3. Analyzing the Denoising Term (\(L_{t-1}\))
The beauty of the diffusion framework is that the forward posterior, \(q(\mathbf{x}_{t-1}|\mathbf{x}_t,\mathbf{x}_0)\), is mathematically tractable. It is a Gaussian distribution:
\[q(\mathbf{x}_{t-1}|\mathbf{x}_t,\mathbf{x}_0)=\mathcal{N}(\mathbf{x}_{t-1};\tilde{\boldsymbol{\mu}}_t(\mathbf{x}_t,\mathbf{x}_0),\tilde{\beta}_t\mathbf{I})\]
Our neural network models the reverse step as another Gaussian:
\[p_\theta(\mathbf{x}_{t-1}|\mathbf{x}_t)=\mathcal{N}(\mathbf{x}_{t-1};\boldsymbol{\mu}_\theta(\mathbf{x}_t,t),\Sigma_\theta\mathbf{I})\]
Because the KL divergence between two Gaussians with fixed, matching variances (assuming \(\Sigma_\theta=\tilde{\beta}_t\)) reduces to the squared difference between their means, optimizing \(L_{t-1}\) is simply a matter of minimizing the distance between the true mean \(\tilde{\boldsymbol{\mu}}_t\) and the predicted mean \(\boldsymbol{\mu}_\theta\):
\[L_{t-1}\propto\|\tilde{\boldsymbol{\mu}}_t-\boldsymbol{\mu}_\theta\|^2\]
4. Parameterizing the Mean
Through Gaussian conditioning, the true mean of the forward posterior is:
\[\tilde{\boldsymbol{\mu}}_t(\mathbf{x}_t,\mathbf{x}_0)=\frac{\sqrt{\bar{\alpha}_{t-1}}\beta_t}{1-\bar{\alpha}_t}\mathbf{x}_0+\frac{\sqrt{\alpha_t}(1-\bar{\alpha}_{t-1})}{1-\bar{\alpha}_t}\mathbf{x}_t\]
We know from the forward process reparameterization that \(\mathbf{x}_0=\frac{1}{\sqrt{\bar{\alpha}_t}}(\mathbf{x}_t-\sqrt{1-\bar{\alpha}_t}\boldsymbol{\epsilon})\). Substituting this \(\mathbf{x}_0\) into the equation above yields a formulation of the mean based entirely on \(\mathbf{x}_t\) and the noise \(\boldsymbol{\epsilon}\):
\[\tilde{\boldsymbol{\mu}}_t=\frac{1}{\sqrt{\alpha_t}}\left(\mathbf{x}_t-\frac{\beta_t}{\sqrt{1-\bar{\alpha}_t}}\boldsymbol{\epsilon}\right)\]

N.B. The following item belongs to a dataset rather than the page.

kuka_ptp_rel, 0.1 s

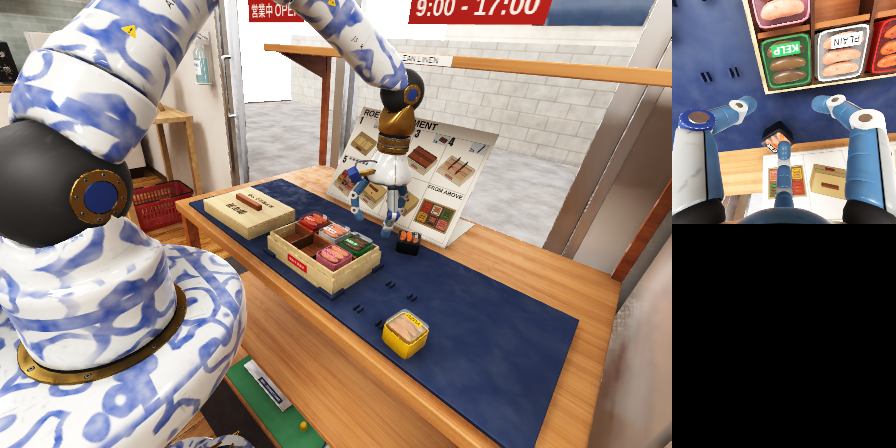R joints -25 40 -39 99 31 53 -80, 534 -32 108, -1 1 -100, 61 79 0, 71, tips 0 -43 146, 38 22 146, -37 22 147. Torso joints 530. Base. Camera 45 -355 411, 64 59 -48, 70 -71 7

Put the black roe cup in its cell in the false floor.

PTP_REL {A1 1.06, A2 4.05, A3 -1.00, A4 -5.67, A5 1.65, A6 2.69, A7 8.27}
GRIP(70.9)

Since \(\mathbf{x}_t\) is available as an input, we can design our neural network to predict the noise \(\boldsymbol{\epsilon}_\theta(\mathbf{x}_t,t)\) rather than predicting the mean directly. The network's predicted mean becomes:
\[\boldsymbol{\mu}_\theta(\mathbf{x}_t,t)=\frac{1}{\sqrt{\alpha_t}}\left(\mathbf{x}_t-\frac{\beta_t}{\sqrt{1-\bar{\alpha}_t}}\boldsymbol{\epsilon}_\theta(\mathbf{x}_t,t)\right)\]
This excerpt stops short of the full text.